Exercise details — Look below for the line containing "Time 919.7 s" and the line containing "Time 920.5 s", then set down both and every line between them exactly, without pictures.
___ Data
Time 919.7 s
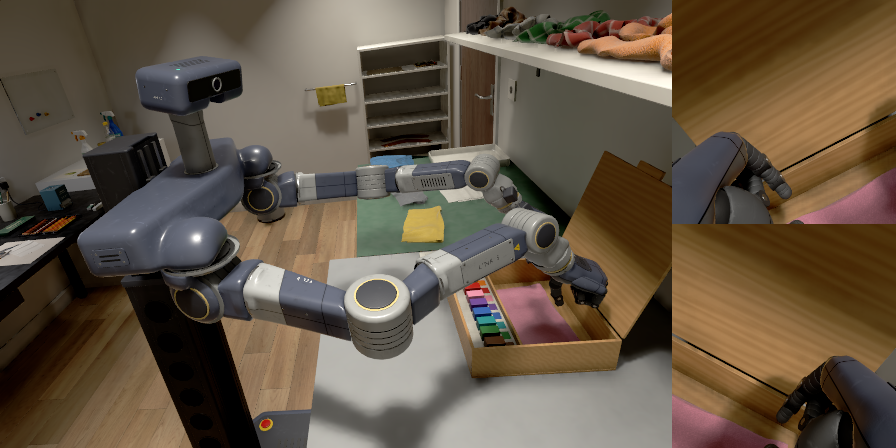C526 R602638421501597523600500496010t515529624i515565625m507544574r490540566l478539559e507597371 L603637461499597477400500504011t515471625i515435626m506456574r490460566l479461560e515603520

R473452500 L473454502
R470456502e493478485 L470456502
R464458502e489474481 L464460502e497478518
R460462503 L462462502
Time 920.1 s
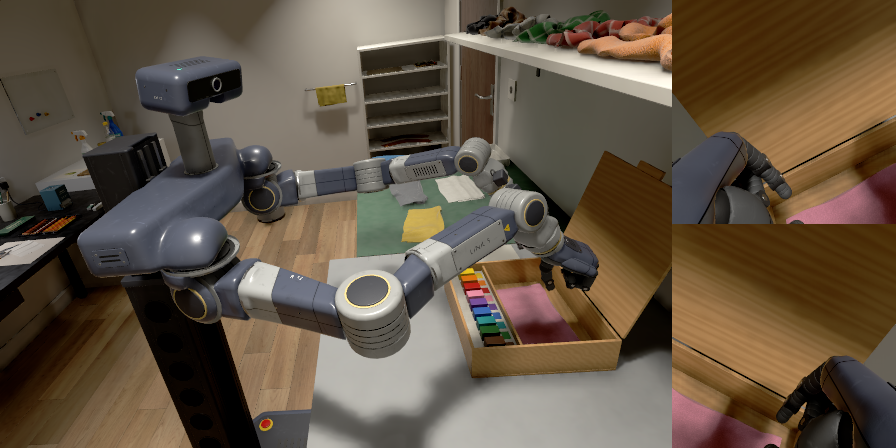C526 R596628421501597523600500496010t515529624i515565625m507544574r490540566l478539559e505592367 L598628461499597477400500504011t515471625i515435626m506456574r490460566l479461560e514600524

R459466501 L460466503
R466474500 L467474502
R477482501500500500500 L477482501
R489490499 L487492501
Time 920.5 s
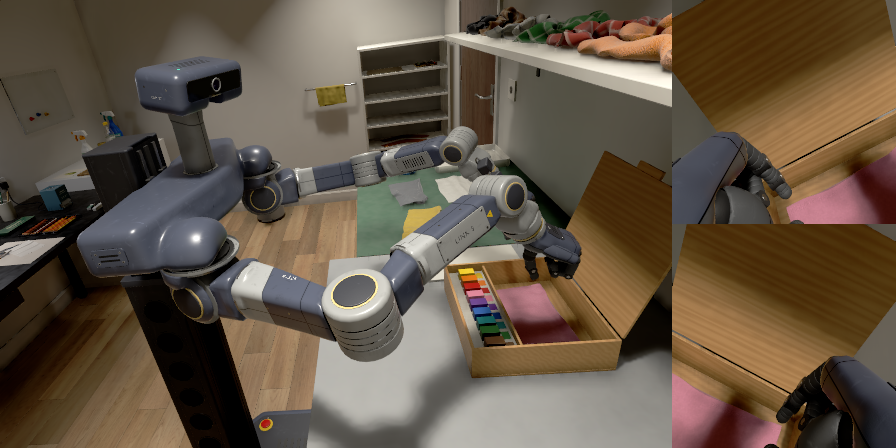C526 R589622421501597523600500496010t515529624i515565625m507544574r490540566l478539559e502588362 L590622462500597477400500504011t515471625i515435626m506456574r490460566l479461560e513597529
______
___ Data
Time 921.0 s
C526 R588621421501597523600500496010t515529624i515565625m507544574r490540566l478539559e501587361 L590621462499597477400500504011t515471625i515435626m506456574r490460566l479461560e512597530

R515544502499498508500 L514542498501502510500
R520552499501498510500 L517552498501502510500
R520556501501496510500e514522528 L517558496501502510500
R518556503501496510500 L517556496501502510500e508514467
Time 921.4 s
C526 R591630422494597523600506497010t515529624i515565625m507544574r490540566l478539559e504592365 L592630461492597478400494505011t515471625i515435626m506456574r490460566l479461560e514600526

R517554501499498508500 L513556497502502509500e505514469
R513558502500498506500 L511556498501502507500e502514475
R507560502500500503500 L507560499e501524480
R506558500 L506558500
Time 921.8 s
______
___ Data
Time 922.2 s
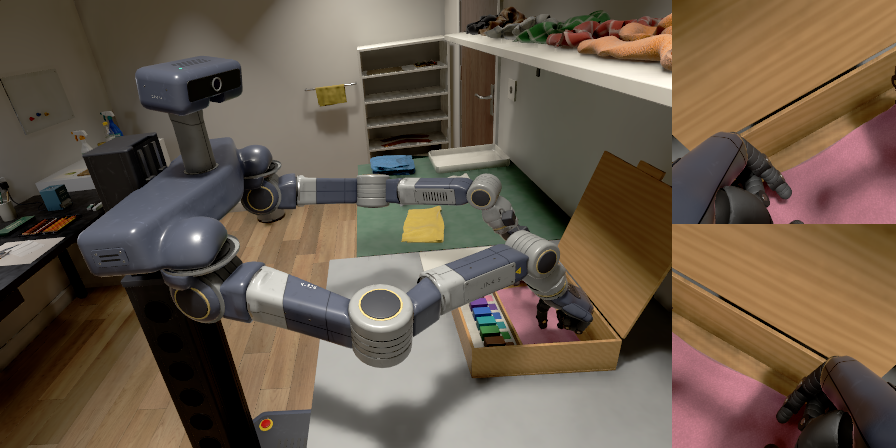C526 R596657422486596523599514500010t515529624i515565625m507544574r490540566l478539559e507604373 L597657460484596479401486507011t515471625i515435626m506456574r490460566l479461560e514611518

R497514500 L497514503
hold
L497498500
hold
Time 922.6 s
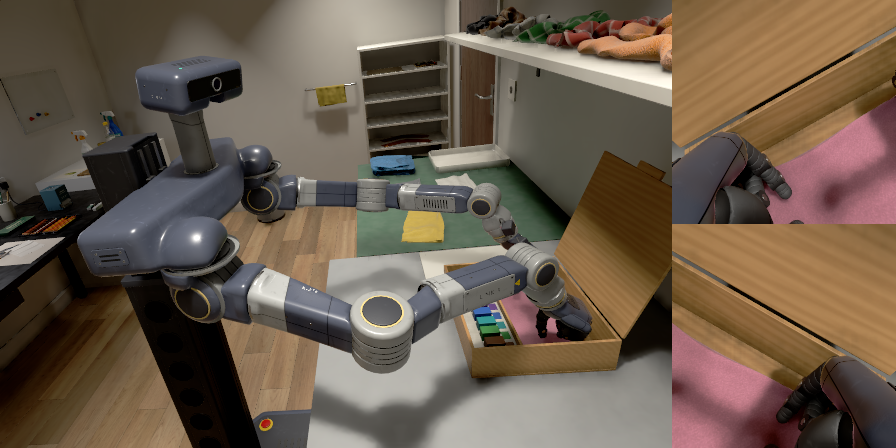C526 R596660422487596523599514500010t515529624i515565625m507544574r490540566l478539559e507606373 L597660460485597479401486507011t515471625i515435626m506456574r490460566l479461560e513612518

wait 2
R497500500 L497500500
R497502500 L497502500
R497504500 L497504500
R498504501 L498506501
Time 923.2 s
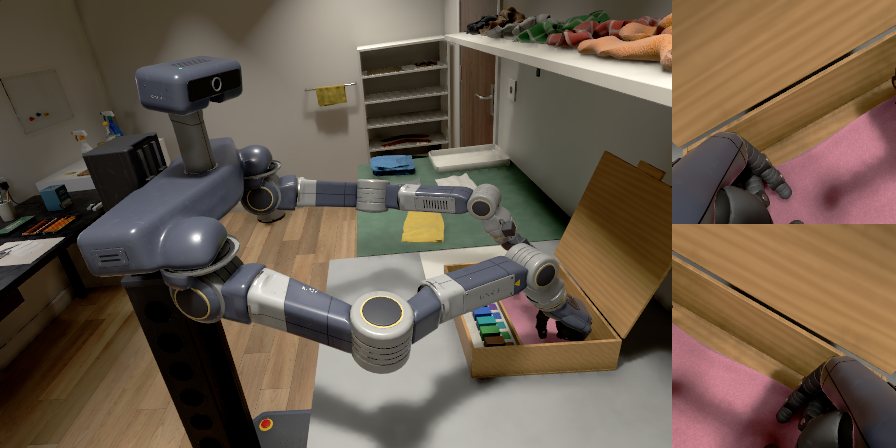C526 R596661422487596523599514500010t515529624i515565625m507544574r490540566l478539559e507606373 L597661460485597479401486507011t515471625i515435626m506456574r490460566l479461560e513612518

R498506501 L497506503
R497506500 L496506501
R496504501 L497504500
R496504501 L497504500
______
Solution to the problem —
Time 919.7 s
C526 R602638421501597523600500496010t515529624i515565625m507544574r490540566l478539559e507597371 L603637461499597477400500504011t515471625i515435626m506456574r490460566l479461560e515603520

R473452500 L473454502
R470456502e493478485 L470456502
R464458502e489474481 L464460502e497478518
R460462503 L462462502
Time 920.1 s
C526 R596628421501597523600500496010t515529624i515565625m507544574r490540566l478539559e505592367 L598628461499597477400500504011t515471625i515435626m506456574r490460566l479461560e514600524

R459466501 L460466503
R466474500 L467474502
R477482501500500500500 L477482501
R489490499 L487492501
Time 920.5 s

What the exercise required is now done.